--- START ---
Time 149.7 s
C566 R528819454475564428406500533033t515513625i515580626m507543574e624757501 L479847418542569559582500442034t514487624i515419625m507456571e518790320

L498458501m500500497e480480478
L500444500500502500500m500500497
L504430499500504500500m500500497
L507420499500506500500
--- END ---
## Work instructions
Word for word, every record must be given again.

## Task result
Time 149.7 s
C566 R528819454475564428406500533033t515513625i515580626m507543574e624757501 L479847418542569559582500442034t514487624i515419625m507456571e518790320

L498458501m500500497e480480478
L500444500500502500500m500500497
L504430499500504500500m500500497
L507420499500506500500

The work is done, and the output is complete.